"And thou names that name to me! and thou thinks the thought of her will bring thee mercy! Dost thou know it was thee who killed her, as sure as ever Cain killed Abel. She'd loved thee as her own, and she trusted thee as her own, and when thou wert gone she never held up head again, but died in less than a three week; and at the judgment day she'll rise, and point to thee as her murderer; or if she don't, I will."
He flung her, trembling, sickening, fainting, from him, and strode away. She fell with a feeble scream against the lamp-post, and lay there in her weakness, unable to rise. A policeman came up in time to see the close of these occurrences, and concluding from Esther's unsteady, reeling fall, that she was tipsy, he took her in her half-unconscious state to the lock-ups for the night. The superintendent of that abode of vice and misery was roused from his dozing watch through the dark hours, by half-delirious wails and moanings, which he reported as arising from intoxication. If he had listened, he would have heard these words, repeated in various forms, but always in the same anxious, muttering way.

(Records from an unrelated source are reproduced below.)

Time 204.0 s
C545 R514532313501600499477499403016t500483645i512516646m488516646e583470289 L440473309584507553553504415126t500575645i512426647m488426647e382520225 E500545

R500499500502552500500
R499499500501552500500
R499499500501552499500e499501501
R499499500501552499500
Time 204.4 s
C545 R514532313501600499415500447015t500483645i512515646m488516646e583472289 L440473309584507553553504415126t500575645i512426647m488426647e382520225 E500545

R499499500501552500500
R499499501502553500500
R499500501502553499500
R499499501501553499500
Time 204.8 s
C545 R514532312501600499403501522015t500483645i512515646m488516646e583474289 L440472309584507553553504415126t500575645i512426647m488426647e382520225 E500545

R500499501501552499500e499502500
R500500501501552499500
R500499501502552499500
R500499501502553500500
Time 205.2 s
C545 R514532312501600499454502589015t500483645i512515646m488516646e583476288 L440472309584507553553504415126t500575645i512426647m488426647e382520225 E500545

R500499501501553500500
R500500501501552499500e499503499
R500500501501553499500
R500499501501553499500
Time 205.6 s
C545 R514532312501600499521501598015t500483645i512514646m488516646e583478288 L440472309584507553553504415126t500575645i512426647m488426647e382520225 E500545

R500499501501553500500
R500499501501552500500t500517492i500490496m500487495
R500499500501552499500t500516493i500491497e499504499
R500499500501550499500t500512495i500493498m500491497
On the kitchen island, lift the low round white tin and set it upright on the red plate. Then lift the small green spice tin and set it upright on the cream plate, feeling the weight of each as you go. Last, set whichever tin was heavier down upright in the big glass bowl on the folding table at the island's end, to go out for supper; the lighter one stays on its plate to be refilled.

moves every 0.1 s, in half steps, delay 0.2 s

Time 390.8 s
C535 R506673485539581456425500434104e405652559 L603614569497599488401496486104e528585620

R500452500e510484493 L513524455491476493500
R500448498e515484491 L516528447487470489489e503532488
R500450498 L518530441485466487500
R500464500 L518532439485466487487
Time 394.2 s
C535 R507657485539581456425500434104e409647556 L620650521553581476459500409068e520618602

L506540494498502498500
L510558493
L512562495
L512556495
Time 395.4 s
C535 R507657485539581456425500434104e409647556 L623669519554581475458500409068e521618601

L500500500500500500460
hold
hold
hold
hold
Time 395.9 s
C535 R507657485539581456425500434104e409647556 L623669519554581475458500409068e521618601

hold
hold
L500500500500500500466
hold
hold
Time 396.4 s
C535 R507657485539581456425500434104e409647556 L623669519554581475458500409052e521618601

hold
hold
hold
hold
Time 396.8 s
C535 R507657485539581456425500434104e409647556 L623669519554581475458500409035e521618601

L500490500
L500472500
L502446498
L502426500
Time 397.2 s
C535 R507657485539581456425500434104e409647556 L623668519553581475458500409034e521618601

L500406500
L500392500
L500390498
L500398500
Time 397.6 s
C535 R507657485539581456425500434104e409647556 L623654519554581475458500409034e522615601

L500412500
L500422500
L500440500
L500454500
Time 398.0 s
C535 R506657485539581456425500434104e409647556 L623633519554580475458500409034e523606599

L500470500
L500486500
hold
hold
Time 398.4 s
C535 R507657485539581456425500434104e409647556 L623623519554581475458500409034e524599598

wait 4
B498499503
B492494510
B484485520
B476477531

"He would not listen to me; what can I do? He would not listen to me, and I wanted to warn him! Oh, what shall I do to save Mary's child? What shall I do? How can I keep her from being such a one as I am; such a wretched, loathsome creature! She was listening just as I listened, and loving just as I loved, and the end will be just like my end. How shall I save her? She won't hearken to warning, or heed it more than I did; and who loves her well enough to watch over her as she should be watched? God keep her from harm! And yet I won't pray for her; sinner that I am! Can my prayers be heard? No! they'll only do harm. How shall I save her? He would not listen to me."
So the night wore away. The next morning she was taken up to the New Bailey. It was a clear case of disorderly vagrancy, and she was committed to prison for a month. How much might happen in that time!
CHAPTER XI.
MR. CARSON'S INTENTIONS REVEALED.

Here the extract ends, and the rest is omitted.